How does the number of steps grow when we loop over more items?
Scenario Under Consideration
Analyze the time complexity of the following code snippet.
val items = listOf("apple", "banana", "cherry")
for ((index, item) in items.withIndex()) {
println("Item #$index is $item")
}
This code loops through a list of items, printing each item with its position number.
Identify Repeating Operations
Identify the loops, recursion, array traversals that repeat.
- Primary operation: Looping through each item in the list once.
- How many times: Exactly once for each item in the list.
How Execution Grows With Input
As the list gets bigger, the number of steps grows directly with the number of items.
| Input Size (n) | Approx. Operations |
|---|---|
| 10 | 10 steps |
| 100 | 100 steps |
| 1000 | 1000 steps |
Pattern observation: The steps increase evenly as the list size increases.
Final Time Complexity
Time Complexity: O(n)
This means the time to finish grows in a straight line with the number of items.
Common Mistake
[X] Wrong: "Using withIndex makes the loop slower because it adds extra work."

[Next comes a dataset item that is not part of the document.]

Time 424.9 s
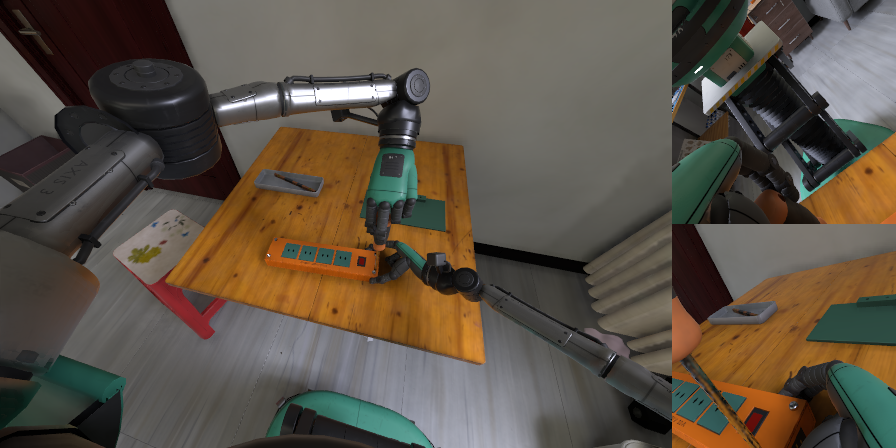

[OK] Correct: The withIndex function just pairs each item with its index without extra loops, so it still goes through the list only once.
Interview Connect
Knowing how loops with indexes scale helps you explain your code clearly and shows you understand how programs handle data efficiently.
Self-Check
"What if we nested another loop inside this one that also goes through the list? How would the time complexity change?"